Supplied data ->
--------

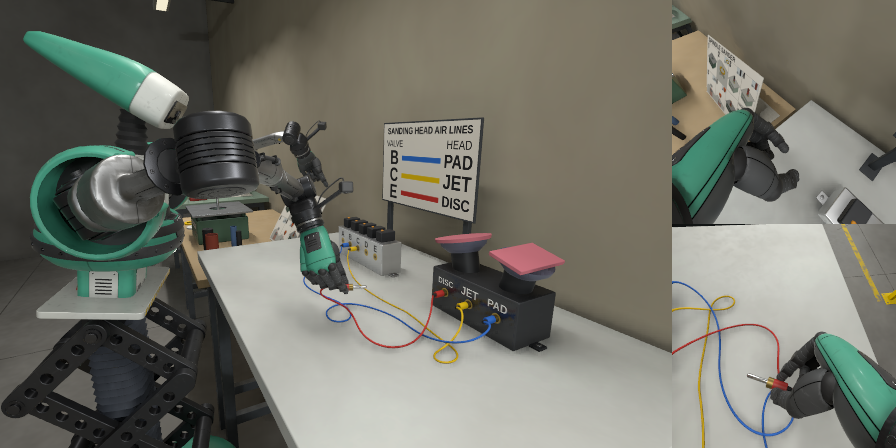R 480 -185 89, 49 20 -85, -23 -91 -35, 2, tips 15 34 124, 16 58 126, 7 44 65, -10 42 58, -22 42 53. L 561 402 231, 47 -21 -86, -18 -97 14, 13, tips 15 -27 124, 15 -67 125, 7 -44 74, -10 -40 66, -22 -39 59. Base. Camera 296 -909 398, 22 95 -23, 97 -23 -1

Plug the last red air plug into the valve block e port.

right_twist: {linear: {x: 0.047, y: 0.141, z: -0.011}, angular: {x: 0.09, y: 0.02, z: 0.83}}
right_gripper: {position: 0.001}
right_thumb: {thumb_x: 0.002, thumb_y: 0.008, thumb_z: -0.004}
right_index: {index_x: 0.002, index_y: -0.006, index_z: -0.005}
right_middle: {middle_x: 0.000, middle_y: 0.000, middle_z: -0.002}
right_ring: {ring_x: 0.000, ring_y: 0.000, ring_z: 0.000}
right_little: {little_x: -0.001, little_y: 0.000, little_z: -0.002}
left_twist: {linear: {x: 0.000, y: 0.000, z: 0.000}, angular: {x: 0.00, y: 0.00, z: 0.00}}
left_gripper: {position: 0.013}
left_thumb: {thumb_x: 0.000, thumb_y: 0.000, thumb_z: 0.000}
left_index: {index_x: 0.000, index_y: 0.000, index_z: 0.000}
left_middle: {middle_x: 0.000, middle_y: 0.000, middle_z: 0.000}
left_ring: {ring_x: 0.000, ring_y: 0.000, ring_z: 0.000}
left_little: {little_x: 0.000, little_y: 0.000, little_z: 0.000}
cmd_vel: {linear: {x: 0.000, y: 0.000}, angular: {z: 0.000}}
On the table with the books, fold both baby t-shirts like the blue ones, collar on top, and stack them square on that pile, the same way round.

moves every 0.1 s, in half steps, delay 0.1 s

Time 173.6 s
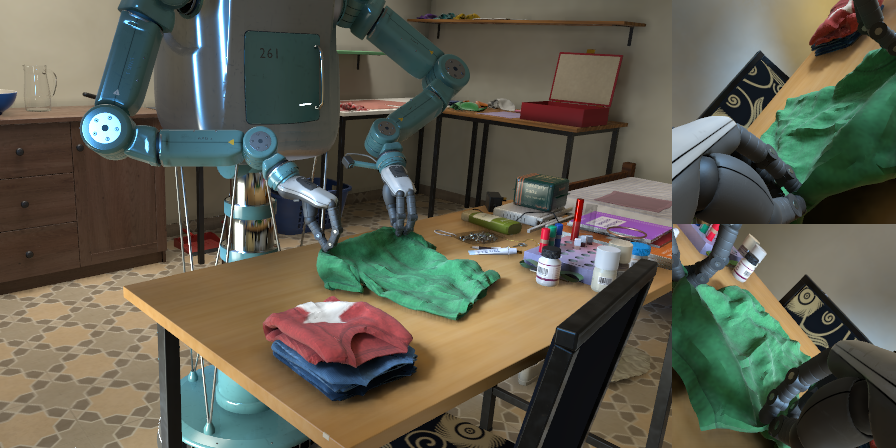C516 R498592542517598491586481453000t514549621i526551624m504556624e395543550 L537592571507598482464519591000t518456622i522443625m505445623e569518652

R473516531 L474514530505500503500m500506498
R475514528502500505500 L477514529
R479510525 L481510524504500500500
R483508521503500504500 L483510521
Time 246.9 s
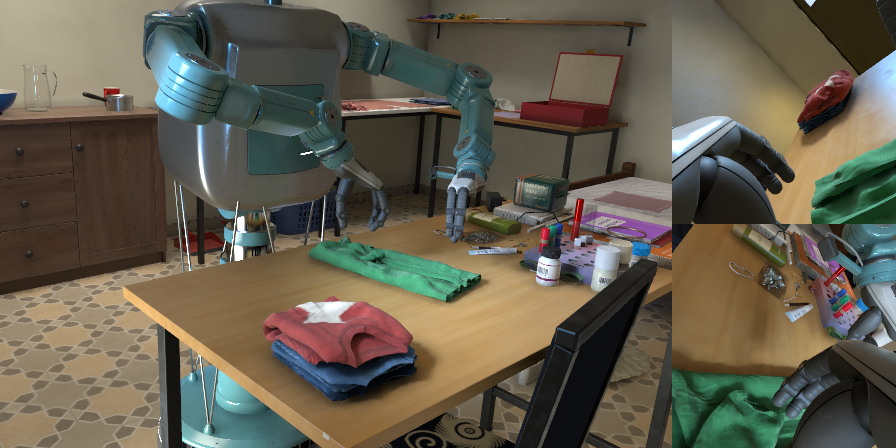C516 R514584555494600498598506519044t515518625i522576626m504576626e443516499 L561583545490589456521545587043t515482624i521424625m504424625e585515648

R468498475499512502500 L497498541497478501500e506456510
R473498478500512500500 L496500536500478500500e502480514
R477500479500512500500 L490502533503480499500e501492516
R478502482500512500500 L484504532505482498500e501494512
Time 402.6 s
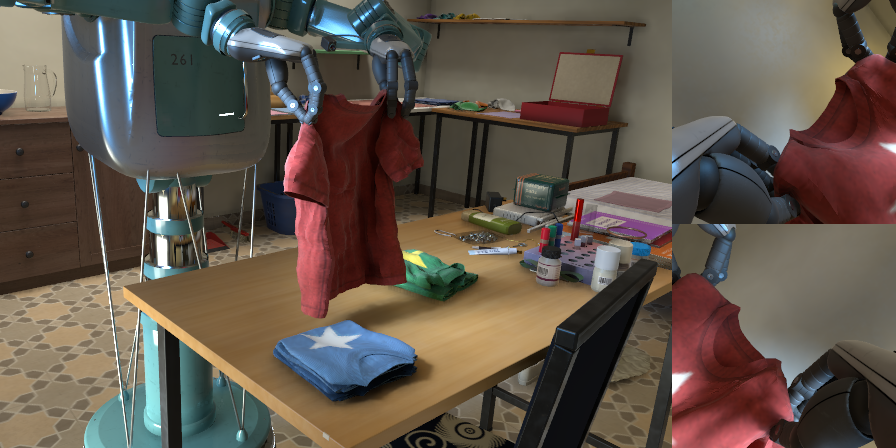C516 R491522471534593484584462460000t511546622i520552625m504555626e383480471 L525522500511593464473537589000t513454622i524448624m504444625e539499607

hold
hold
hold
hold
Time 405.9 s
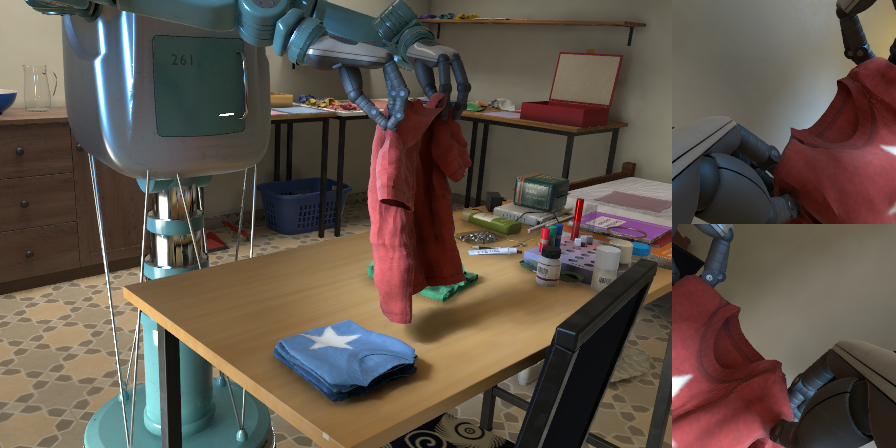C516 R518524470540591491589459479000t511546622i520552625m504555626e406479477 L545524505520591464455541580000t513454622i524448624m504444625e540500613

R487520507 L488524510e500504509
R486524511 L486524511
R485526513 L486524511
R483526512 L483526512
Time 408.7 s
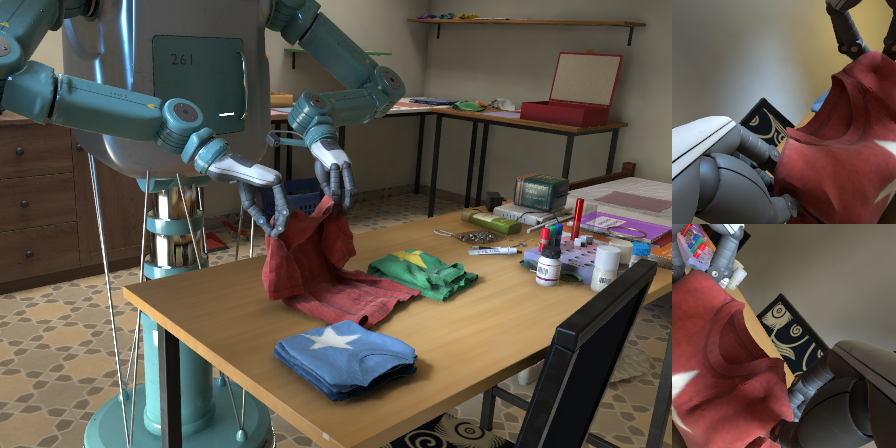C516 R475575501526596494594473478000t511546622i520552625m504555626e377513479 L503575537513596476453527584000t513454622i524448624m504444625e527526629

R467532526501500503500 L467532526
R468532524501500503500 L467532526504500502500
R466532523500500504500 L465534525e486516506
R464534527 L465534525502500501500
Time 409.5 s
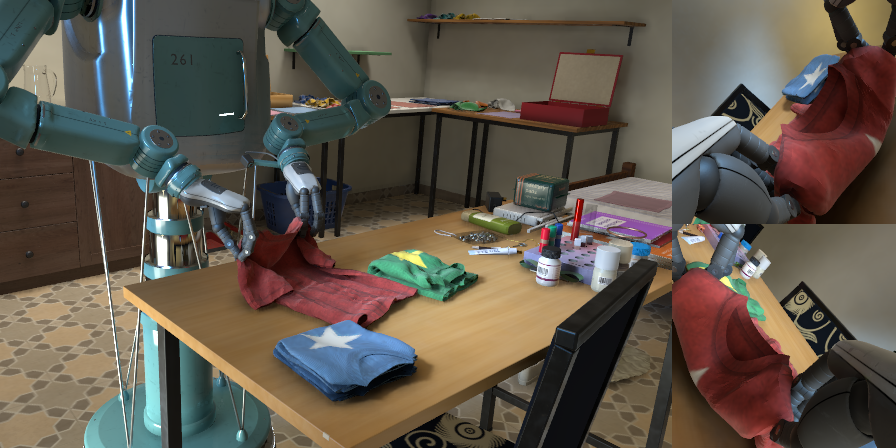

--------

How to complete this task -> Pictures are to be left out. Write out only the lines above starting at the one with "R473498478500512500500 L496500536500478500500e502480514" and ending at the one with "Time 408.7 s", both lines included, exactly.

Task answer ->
R473498478500512500500 L496500536500478500500e502480514
R477500479500512500500 L490502533503480499500e501492516
R478502482500512500500 L484504532505482498500e501494512
Time 402.6 s
C516 R491522471534593484584462460000t511546622i520552625m504555626e383480471 L525522500511593464473537589000t513454622i524448624m504444625e539499607

hold
hold
hold
hold
Time 405.9 s
C516 R518524470540591491589459479000t511546622i520552625m504555626e406479477 L545524505520591464455541580000t513454622i524448624m504444625e540500613

R487520507 L488524510e500504509
R486524511 L486524511
R485526513 L486524511
R483526512 L483526512
Time 408.7 s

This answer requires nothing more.